Приезд в Китай был волнующим для Крымова: радушный прием, поездка на малую родину, в Чжэцзян, встречи со старыми друзьями – сплошь руководителями высшего ранга, которые наперебой устраивали банкеты и приемы в его честь. Запомнился один такой банкет в клубе ВНПКС (Всекитайского Народного политического консультативного совета), куда пригласили и нас с мужем. Устраивал банкет Сюй Бинь, заведующий Отделом единого фронта ЦК КПК. Среди гостей были Чжоу Эньлай с женой Дэн Иньчао, Ян Шанкунь с женой и многие другие. За пышным столом мы оказались рядом с Чжоу Эньлаем, который был очень приветлив и весел и даже собственноручно накладывал угощение в тарелку моей невестке Марусе, которая как раз гостила у меня.
Мы с Ли Лисанем, в свою очередь, пригласили Крымовых на домашний ужин и оказались практически последними из тех, кто чествовал Го Шаотана. И все равно за это поплатились.
Теперь мне пришлось рассказывать все эти детали на плохом китайском языке, так как переводчика не было. Справедливости ради скажу, что к моим не очень ясно сформулированным выражениям не придирались, а даже помогали облечь мысль в правильную форму. Но эта была лишь формальная сторона в плане высказывания, а все, что касалось содержания, существа дела вызывало бурную реакцию допрашивающих, особенно густобрового министра.
Я говорила чистую правду, а мне кричали:
– Врешь! Притворяешься! Не запирайся, сука!
И прочие нехорошие слова. Особенно заходился от гнева густобровый. Другие, стараясь не отстать, вторили. Поднялся такой гвалт, что появился какой-то малый чин и что-то шепнул на ухо одному из сидящих за столом. Тот встал и плотно закрыл окна, которые выходили во двор, имеющий форму русской буквы «П» – видимо, для того, чтобы крик не разносился по этажам. Окна всех камер были открыты. Стоял жаркий месяц июль.
За первым допросом последовали другие. Являлись за мной обычно во второй половине дня. Часов у меня не было – их отобрали при аресте вместе с сумочкой и одеждой, но я приладилась определять время по движению тени от оконной решетки. С затаенным страхом следила за тем, как эта тень, подобно стрелке часов, неумолимо приближалась к роковому грязному пятну на побеленной стене: сейчас придут за мной. И впрямь: точно в срок слышу скрежет замка и грубый приказ:
– На допрос!
Сердце обрывается и катится куда-то вниз. Беру себя в руки и покорно следую за надзирателем. В камере для допросов привычно сажусь на злополучный бочонок-барабан и замираю в ожидании.

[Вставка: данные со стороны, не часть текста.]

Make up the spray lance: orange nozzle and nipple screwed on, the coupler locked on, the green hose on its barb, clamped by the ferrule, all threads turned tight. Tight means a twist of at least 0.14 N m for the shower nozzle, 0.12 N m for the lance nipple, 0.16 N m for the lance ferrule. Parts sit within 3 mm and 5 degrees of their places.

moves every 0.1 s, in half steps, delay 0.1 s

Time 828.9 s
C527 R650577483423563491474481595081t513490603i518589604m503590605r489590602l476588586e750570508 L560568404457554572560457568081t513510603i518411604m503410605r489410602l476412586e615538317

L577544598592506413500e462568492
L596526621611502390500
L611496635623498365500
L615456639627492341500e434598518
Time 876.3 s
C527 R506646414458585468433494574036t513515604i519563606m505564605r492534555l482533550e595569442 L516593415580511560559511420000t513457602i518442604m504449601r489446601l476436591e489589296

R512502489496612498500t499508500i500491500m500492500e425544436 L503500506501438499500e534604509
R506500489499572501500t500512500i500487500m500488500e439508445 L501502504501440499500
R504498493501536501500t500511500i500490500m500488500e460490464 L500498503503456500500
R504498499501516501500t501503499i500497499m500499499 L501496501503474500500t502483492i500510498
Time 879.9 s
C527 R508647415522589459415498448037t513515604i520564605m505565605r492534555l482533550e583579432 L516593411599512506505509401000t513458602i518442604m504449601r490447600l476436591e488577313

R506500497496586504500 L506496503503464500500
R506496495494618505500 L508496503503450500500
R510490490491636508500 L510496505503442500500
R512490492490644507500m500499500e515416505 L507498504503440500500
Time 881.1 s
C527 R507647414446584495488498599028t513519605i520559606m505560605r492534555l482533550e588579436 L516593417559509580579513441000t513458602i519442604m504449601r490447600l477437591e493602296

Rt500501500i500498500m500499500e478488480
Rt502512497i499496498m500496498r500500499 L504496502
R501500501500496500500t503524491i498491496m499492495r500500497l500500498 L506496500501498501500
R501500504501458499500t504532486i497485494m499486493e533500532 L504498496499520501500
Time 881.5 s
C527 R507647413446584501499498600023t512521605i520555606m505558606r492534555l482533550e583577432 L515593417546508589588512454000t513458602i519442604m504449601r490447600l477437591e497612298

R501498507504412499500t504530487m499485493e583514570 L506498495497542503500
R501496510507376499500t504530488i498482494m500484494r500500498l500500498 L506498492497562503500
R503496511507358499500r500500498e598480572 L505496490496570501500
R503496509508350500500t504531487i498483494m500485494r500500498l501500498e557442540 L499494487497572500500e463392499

Мне, как всегда, для затравки приказывают читать висящий на стене плакат с изречением: «Чистосердечное признание смягчит наказание, запирательство усугубит его». Этот ритуал напоминает мне то ли молитву, то ли заклинание.
Признаваться? Но в чем? Преступления-то я ведь не совершала. Неустанно повторяю это моим «судьям»:
– Не могу же я сочинять, – убеждаю я их, – измышлять преступные деяния.